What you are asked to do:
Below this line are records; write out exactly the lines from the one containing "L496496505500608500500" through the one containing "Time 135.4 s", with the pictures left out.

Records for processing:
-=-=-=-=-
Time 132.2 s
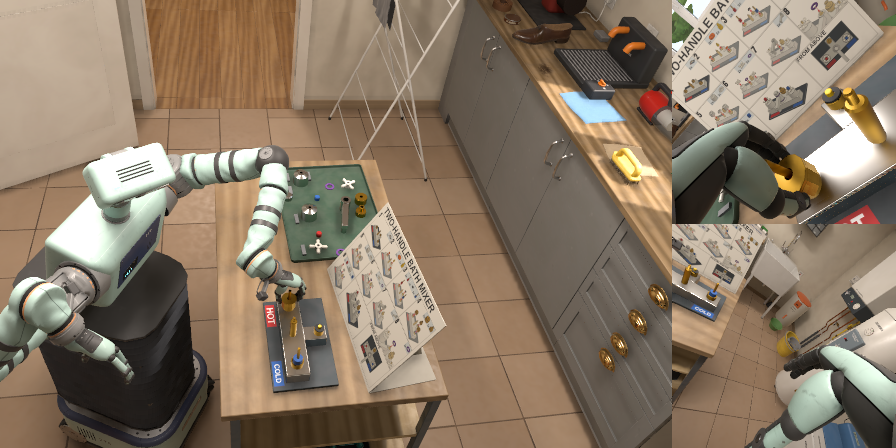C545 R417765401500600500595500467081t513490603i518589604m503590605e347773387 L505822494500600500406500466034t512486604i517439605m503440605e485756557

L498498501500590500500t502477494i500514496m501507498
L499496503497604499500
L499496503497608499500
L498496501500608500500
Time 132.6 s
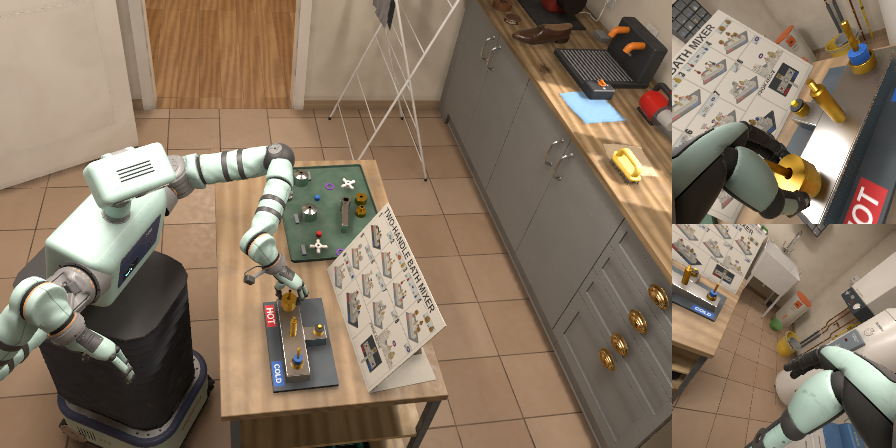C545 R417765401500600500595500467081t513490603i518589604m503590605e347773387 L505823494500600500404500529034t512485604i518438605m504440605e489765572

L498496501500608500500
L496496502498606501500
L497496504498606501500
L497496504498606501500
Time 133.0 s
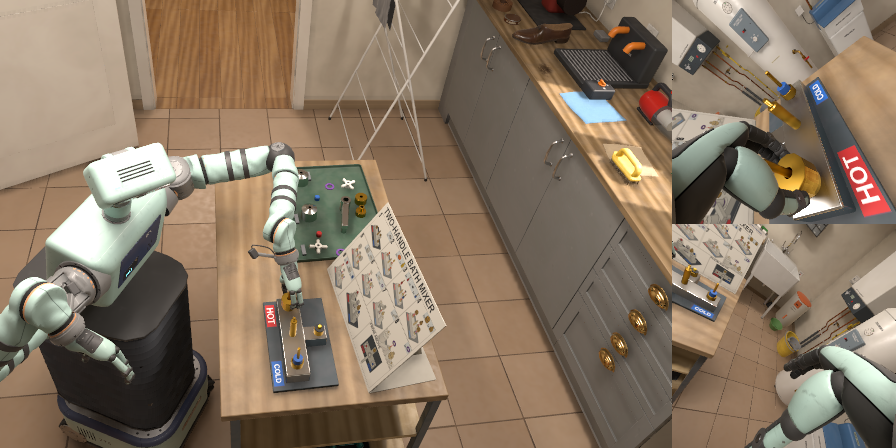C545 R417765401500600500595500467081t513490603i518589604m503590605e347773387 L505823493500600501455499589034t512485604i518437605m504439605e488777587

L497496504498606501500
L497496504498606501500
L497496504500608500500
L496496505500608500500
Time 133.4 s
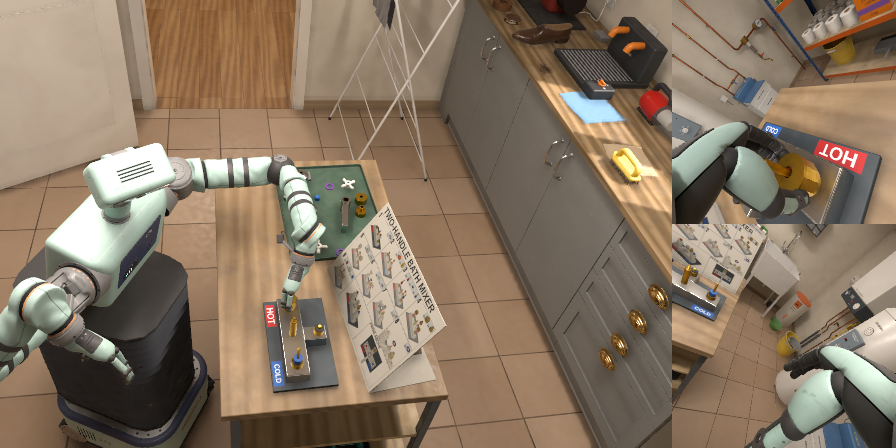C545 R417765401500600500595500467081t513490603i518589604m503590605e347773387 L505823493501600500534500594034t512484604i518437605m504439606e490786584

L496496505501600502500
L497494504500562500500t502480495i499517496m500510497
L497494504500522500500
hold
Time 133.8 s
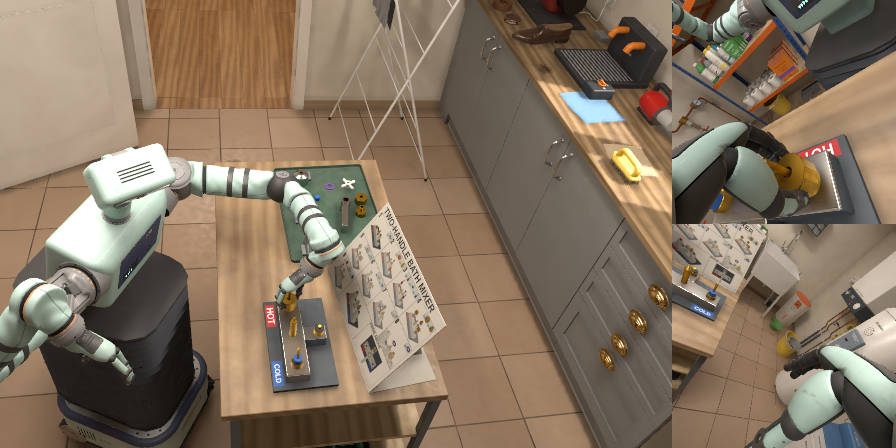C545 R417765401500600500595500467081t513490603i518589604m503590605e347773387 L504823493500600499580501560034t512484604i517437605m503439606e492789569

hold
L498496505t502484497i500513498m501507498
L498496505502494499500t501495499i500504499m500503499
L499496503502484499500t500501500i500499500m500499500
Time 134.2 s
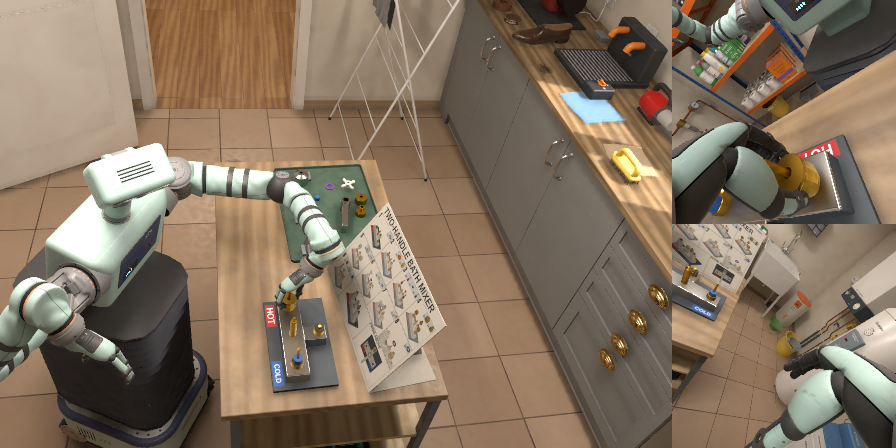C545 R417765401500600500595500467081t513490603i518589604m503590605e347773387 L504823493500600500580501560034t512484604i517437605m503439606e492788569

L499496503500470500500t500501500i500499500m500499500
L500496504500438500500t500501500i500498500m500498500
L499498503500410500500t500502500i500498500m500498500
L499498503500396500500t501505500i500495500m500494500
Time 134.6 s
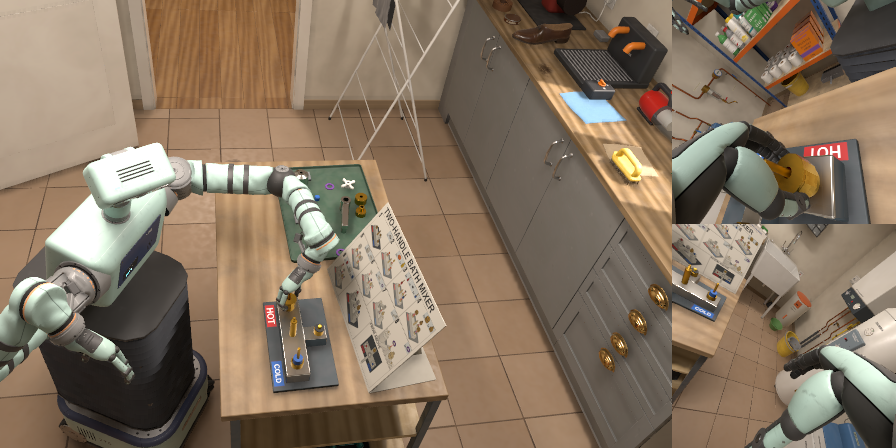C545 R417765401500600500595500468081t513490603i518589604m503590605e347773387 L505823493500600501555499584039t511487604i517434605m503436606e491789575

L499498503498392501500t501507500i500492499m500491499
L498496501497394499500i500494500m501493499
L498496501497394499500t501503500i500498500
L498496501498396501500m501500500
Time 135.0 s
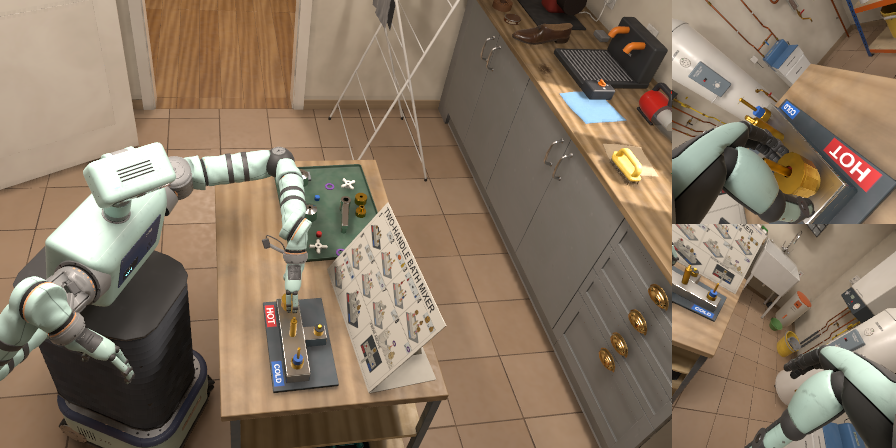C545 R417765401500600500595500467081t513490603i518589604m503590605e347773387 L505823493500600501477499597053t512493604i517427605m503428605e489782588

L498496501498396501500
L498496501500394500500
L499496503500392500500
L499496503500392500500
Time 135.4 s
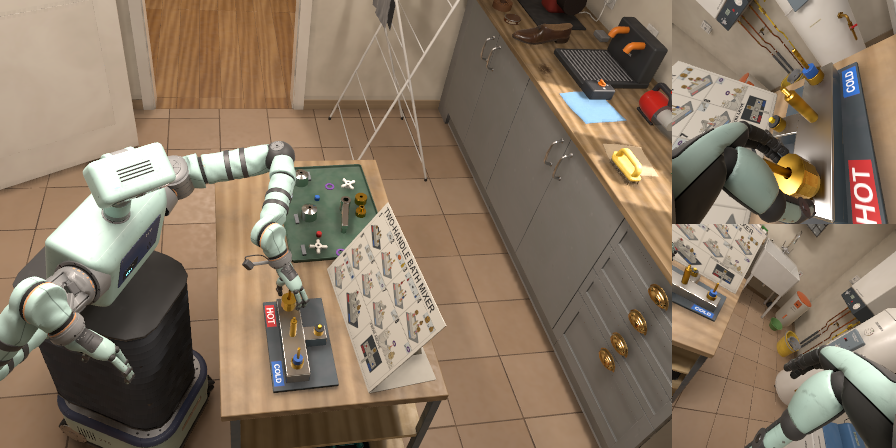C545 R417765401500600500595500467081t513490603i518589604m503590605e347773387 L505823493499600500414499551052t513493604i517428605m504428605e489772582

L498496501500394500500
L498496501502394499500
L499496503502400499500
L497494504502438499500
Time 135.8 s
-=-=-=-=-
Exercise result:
L496496505500608500500
Time 133.4 s
C545 R417765401500600500595500467081t513490603i518589604m503590605e347773387 L505823493501600500534500594034t512484604i518437605m504439606e490786584

L496496505501600502500
L497494504500562500500t502480495i499517496m500510497
L497494504500522500500
hold
Time 133.8 s
C545 R417765401500600500595500467081t513490603i518589604m503590605e347773387 L504823493500600499580501560034t512484604i517437605m503439606e492789569

hold
L498496505t502484497i500513498m501507498
L498496505502494499500t501495499i500504499m500503499
L499496503502484499500t500501500i500499500m500499500
Time 134.2 s
C545 R417765401500600500595500467081t513490603i518589604m503590605e347773387 L504823493500600500580501560034t512484604i517437605m503439606e492788569

L499496503500470500500t500501500i500499500m500499500
L500496504500438500500t500501500i500498500m500498500
L499498503500410500500t500502500i500498500m500498500
L499498503500396500500t501505500i500495500m500494500
Time 134.6 s
C545 R417765401500600500595500468081t513490603i518589604m503590605e347773387 L505823493500600501555499584039t511487604i517434605m503436606e491789575

L499498503498392501500t501507500i500492499m500491499
L498496501497394499500i500494500m501493499
L498496501497394499500t501503500i500498500
L498496501498396501500m501500500
Time 135.0 s
C545 R417765401500600500595500467081t513490603i518589604m503590605e347773387 L505823493500600501477499597053t512493604i517427605m503428605e489782588

L498496501498396501500
L498496501500394500500
L499496503500392500500
L499496503500392500500
Time 135.4 s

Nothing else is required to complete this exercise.